Self-contained hydraulic lifter

Abstract

A self-contained hydraulic lifter used in valve trains of internal combustion engines having a cylindrical body, a plunger arranged slidably therein, and a diaphragm arranged in the plunger. A metal ring is embedded in the upper portion of the diaphragm and the upper end of the metal ring is in contact with the stopper member fixed to the upper end of the plunger, thereby the sealability of the diaphragm being improved.

Description

BACKGROUND OF THE INVENTION

1. Field of the Invention

This invention relates to hydraulic lifters used in valve trains of internal combustion engines and more particularly to a self-contained hydraulic lifter in which the fluid is sealed within the assembly with no provision for its replenishment from any external source during operation.

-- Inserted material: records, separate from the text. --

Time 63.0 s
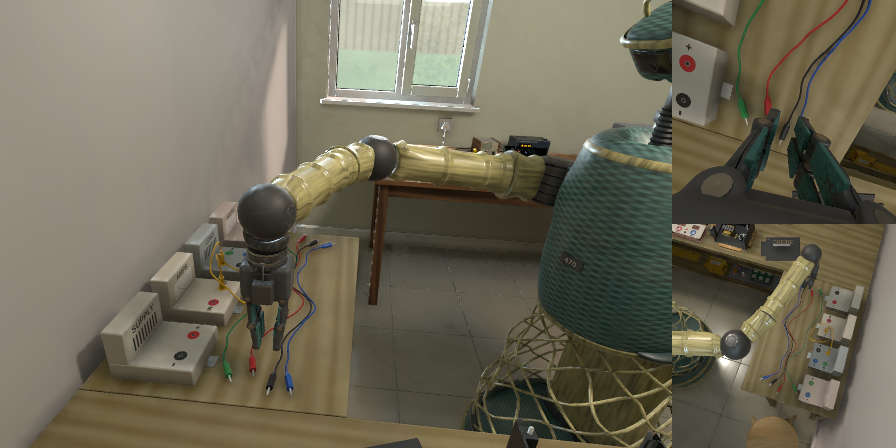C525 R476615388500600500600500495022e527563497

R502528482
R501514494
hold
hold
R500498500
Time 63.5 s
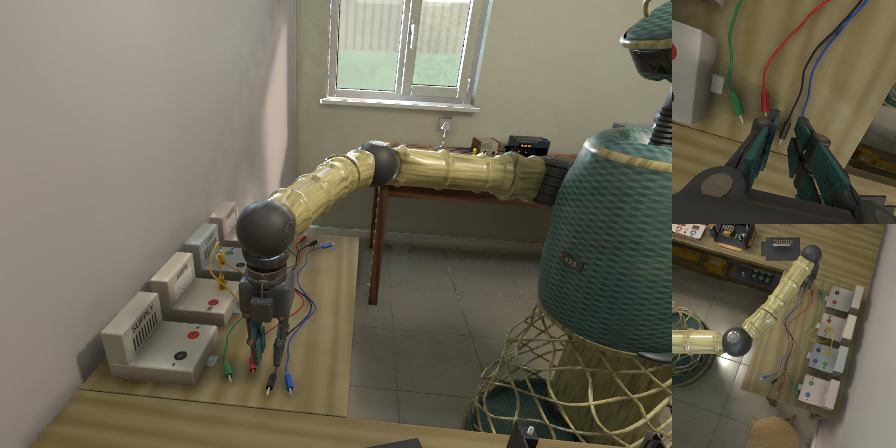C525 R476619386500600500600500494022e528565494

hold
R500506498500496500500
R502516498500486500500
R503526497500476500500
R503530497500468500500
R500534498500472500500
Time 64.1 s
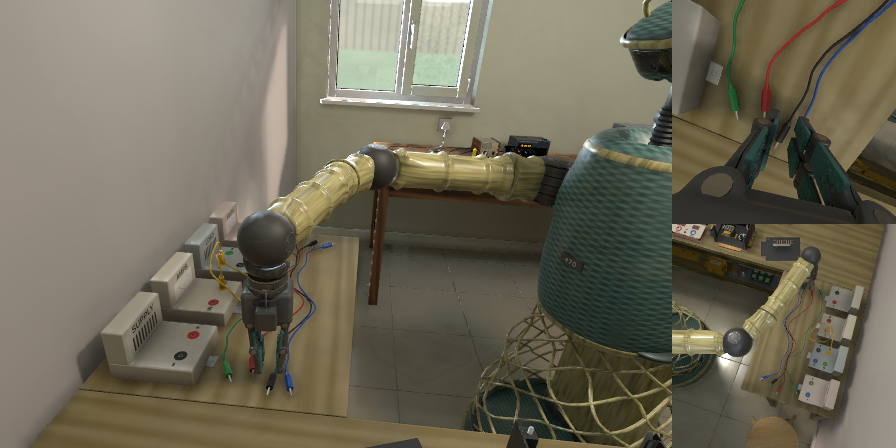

2. Prior Art of the Invention

The conventional self-contained hydraulic lifter of this type includes a hollow cylindrical plunger which slidably fitted (or disposed or mounted) in a cylindrical body, and a diaphragm that isolates the reservoir in said plunger from atmospheric air is press-fitted to be fixed to the upper opening's inner periphery of said plunger. The cylindrical upper rim of the diaphragm is simply press-fitted to be fixed to the inner periphery of the opening on top of said plunger. Consequently, there is a fear of said diaphragm being floated to deteriorate the sealing performance and causing oil leakage because of the thermal effects after it is press-fitted and the vibration of the running engine transmitted through the push rod, push rod seat, etc.

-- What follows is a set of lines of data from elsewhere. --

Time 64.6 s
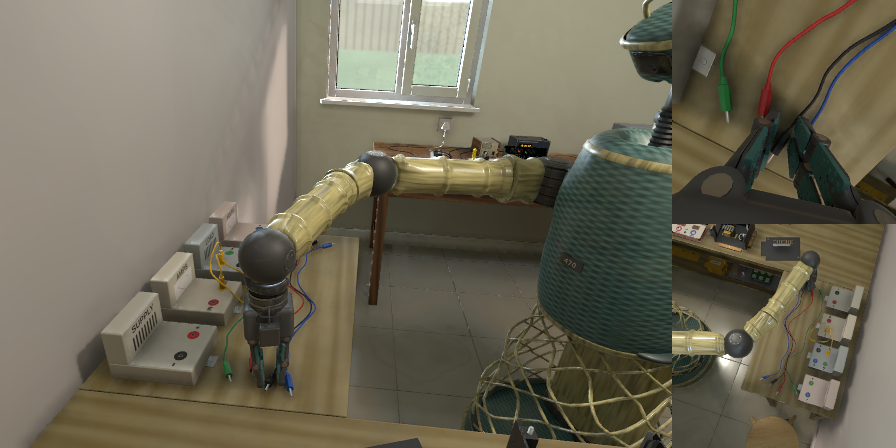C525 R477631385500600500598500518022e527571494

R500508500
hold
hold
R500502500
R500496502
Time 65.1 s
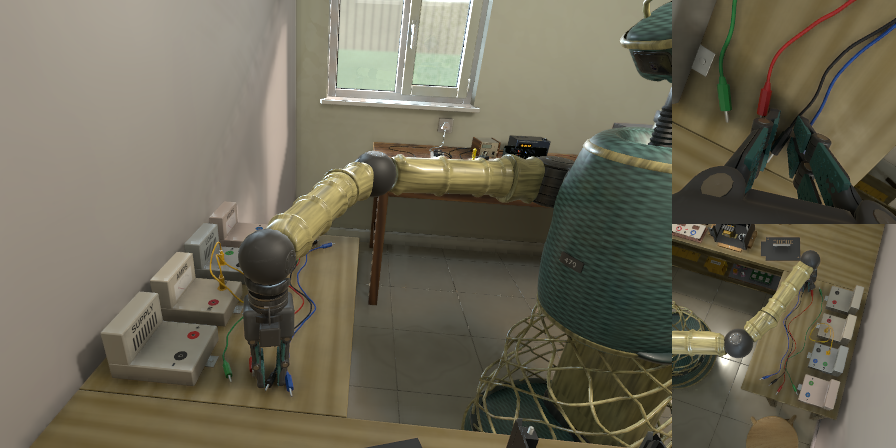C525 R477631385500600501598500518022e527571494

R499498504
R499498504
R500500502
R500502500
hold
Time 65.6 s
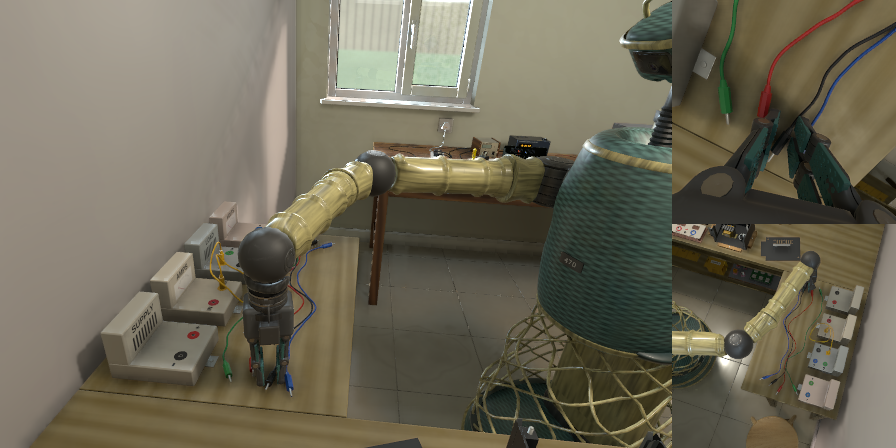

A metal ring is sometimes embedded in the upper circumferential portion of the diaphragm to improve the sealability of the diaphragm, but the metal ring used for the conventional diaphragm is simply a cylindrical one. As a result, when the engine runs at a high speed, a great force is applied to the fixed portion of the diaphragm with increase in the acceleration of the engine valve train, so that the fixed portion of said diaphragm, being unable to withstand that force, moves downward causing a fear of the diaphragm contacting the inner bottom of the plunger. Further, as the outer periphery surface of the metal ring (29) is simply a flat cylindrical surface, the contact between the metal ring embedded portion and the diaphragm become loose, causing a fear of the diaphragm alone moving downward.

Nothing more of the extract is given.